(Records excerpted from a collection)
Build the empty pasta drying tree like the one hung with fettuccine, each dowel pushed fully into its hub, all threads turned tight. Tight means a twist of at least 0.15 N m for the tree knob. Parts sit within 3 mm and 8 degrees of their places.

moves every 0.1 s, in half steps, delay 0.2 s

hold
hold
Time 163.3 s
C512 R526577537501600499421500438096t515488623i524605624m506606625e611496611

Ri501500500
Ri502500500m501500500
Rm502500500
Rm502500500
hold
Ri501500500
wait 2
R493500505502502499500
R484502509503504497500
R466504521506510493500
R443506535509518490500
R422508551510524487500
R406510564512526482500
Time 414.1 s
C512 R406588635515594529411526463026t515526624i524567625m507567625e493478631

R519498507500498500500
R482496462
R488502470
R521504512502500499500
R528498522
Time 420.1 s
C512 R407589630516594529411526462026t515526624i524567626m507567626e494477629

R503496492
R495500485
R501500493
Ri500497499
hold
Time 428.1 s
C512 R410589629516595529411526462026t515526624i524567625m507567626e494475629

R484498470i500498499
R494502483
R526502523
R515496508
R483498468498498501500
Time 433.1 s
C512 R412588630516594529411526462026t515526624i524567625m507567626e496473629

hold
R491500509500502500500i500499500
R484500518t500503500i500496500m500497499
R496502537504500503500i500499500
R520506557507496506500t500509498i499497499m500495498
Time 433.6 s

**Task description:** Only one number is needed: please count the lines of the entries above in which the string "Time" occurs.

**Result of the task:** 6